Genitori e studenti in piazza: “Scuola in presenza”

MANTOVA  Anche questa domenica piazza Sordello ha ospitato gli esponenti del movimento nazionale “Scuola in presenza” e dell’associazione “Scuole aperte Mantova” che hanno manifestato pacificamente.
Cappelli a cono d’asino, per denunciare la dispersione scolastica, campanelle, a scandire gli intervalli che non si fanno più nelle classi, zaini e slogan dei bambini, a significare che soprattutto scolari e studenti chiedono una interruzione della Dad: questi gli oggetti-simbolo portati in piazza dai manifestanti perché il loro grido d’ aiuto rivolto alle autorità faccia capire che la chiusura degli istituti scolastici non incide nella riduzione del contagio o dell’indice pandemico, ma piuttosto mina l’equilibrio e la salute psico-fisica di tutti i giovani e giovanissimi.

“Noi Famiglie Invisibili”, rappresentati da un gruppo di famiglie del Bresciano, iniziano a parlare con il volto coperto da una maschera bianca perché «nessuno si è mai rivolto a noi come entità esistenti e reali; abbiamo l’impressione ci sia stato negato anche un diritto minimo di umanità».

Proseguono, con grande dignità e fermezza, nel perorare la loro causa: «Abbiamo accettato tutto, banchi a rotelle, ettolitri di soluzione igienizzante, riassegnazioni delle aule, mascherine a “pannolino”, finestre spalancate in pieno inverno per far circolare l’aria. Tutto questo non è servito a nulla; a distanza di un anno – dopo un susseguirsi di zone gialle, arancioni e rosse – abbiamo ancora le scuole chiuse. Non vogliamo più la Dad e, soprattutto, il gioco della “Strega Comanda i Colori” lasciamolo fare finalmente ai bambini!».

Vengono lette lettere scritte da insegnanti elementari che raccontano di bambini con i lacrimoni agli occhi quando hanno saputo che dovevano lasciare la loro maestra e i loro compagni una volta ancora. Mamme che raccontano di essere andate con i propri figli sotto le finestre delle scuole frequentate dai loro ragazzi per dare una parvenza di normalità alla Didattica a distanza; sì perché «come dice De Luca, i nostri figli non sono stati cresciuti con il “latte al plutonio”» conclude un’altra madre chiedendo solo aiuto affinché si divulghi la situazione reale di una didattica fredda e inservibile.

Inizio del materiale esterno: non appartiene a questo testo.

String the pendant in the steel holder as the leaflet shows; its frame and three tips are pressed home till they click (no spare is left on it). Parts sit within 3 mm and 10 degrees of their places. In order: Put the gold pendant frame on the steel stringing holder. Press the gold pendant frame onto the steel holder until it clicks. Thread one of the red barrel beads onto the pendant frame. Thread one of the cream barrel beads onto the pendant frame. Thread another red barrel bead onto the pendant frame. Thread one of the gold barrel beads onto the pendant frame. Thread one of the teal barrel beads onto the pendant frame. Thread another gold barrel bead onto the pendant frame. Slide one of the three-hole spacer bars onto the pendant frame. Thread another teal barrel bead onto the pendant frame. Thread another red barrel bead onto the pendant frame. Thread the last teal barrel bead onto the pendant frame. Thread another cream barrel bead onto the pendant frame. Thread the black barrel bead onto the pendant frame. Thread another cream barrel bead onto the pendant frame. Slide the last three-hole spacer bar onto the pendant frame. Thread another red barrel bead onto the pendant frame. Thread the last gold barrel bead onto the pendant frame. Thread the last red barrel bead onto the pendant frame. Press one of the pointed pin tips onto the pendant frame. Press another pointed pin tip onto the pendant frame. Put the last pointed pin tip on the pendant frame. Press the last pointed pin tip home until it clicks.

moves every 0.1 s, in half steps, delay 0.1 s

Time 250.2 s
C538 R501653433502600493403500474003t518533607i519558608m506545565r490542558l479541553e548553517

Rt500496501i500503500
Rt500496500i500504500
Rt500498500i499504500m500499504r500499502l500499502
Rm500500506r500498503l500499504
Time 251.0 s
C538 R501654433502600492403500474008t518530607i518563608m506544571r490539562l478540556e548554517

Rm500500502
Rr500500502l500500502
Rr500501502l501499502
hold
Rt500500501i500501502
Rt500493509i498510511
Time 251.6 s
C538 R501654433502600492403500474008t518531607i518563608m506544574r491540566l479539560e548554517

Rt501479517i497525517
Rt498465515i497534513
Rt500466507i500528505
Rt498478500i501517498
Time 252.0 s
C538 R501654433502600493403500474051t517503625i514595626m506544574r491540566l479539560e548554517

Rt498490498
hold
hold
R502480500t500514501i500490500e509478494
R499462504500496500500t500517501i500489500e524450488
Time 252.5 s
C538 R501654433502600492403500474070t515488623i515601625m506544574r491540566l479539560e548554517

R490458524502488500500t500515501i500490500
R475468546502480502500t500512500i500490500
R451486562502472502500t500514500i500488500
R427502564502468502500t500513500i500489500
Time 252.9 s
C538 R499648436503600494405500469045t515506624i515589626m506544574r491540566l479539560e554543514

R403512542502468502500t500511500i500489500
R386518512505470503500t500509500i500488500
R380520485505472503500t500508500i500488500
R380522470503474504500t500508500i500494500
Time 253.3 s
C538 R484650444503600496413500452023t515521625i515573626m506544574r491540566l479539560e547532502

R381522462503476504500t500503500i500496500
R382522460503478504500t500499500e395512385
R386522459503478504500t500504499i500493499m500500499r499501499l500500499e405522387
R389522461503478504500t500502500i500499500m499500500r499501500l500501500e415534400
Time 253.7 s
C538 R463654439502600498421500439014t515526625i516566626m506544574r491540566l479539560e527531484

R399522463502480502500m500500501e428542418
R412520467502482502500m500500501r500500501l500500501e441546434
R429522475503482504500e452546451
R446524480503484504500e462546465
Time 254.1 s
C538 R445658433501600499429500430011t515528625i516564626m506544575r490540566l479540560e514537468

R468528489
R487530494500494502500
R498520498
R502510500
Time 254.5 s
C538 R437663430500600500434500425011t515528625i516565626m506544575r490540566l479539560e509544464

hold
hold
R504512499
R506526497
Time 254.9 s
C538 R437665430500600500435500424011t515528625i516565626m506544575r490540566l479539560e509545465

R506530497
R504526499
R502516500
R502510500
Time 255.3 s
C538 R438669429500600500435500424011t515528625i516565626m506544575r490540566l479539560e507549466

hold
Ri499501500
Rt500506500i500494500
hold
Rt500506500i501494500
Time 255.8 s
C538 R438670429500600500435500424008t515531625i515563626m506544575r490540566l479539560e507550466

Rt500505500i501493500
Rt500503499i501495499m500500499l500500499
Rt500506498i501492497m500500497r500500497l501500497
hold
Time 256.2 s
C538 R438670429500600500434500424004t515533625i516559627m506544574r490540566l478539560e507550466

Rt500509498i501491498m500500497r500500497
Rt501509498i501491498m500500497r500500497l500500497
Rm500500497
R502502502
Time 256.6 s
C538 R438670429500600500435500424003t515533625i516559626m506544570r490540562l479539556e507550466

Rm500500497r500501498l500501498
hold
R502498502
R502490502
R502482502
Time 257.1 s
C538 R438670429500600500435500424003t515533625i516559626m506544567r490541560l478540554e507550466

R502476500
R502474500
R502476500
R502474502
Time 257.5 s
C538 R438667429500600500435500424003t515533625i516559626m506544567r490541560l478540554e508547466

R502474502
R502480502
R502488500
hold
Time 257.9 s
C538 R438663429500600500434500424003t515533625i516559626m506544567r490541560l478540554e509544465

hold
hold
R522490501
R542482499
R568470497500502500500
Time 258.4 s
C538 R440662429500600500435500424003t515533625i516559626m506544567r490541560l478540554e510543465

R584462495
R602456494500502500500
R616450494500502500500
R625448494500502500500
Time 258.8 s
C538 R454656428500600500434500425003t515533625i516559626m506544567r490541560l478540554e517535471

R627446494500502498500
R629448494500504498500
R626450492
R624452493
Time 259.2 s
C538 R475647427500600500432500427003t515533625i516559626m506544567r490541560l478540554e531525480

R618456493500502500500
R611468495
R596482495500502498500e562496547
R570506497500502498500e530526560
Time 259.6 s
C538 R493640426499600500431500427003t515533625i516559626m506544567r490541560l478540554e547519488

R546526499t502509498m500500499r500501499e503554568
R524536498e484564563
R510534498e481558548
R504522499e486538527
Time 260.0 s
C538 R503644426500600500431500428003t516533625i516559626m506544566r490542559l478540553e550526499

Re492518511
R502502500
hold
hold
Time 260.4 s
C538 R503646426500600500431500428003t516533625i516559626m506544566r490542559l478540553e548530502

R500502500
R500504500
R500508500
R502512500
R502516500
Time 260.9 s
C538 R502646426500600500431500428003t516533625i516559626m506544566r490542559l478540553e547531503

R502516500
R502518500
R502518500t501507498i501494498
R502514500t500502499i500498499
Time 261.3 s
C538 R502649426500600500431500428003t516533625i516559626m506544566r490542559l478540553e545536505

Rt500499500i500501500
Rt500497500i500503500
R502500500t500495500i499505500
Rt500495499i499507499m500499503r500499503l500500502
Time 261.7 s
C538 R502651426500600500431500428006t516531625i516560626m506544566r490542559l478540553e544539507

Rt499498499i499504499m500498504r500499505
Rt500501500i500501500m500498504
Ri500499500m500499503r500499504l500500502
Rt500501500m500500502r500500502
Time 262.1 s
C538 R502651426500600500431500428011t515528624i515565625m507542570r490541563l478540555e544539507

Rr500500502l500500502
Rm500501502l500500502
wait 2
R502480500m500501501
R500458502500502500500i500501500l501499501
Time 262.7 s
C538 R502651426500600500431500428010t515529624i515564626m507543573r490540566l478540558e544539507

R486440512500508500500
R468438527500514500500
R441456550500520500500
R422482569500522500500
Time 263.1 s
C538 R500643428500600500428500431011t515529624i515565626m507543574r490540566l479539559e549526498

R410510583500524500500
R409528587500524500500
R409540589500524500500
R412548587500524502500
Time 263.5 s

La sofferenza che tutti gli studenti stanno provando, nell’isolamento delle loro case e nell’impossibilità di tornare ad una scolarità normale, è innegabile ed è confermata anche dalle parole del dott. Hussein Tafla, pediatra mantovano. «Il disagio a livello psicologico nei giovani e nei bambini– spiega Tafla – è cresciuto in maniera esponenziale nell’ultimo anno. La mascherina sicuramente aiuta nella non trasmissibilità del virus ma per i disturbi dell’umore non può fare nulla. In ambulatorio mi capita di vedere sempre più frequentemente ragazzi con disturbi dell’alimentazione, irritabilità, aggressività estrema, per non parlare poi di veri e propri gesti di autolesionismo. Non dobbiamo dimenticare che fino a qualche tempo fa ci si preoccupava di dire che non dovevamo lasciare i ragazzi davanti ad un PC se non per un tempo limitato; ora siamo noi adulti che li obblighiamo a rimanere davanti ad uno schermo a volte per più di 8 ore».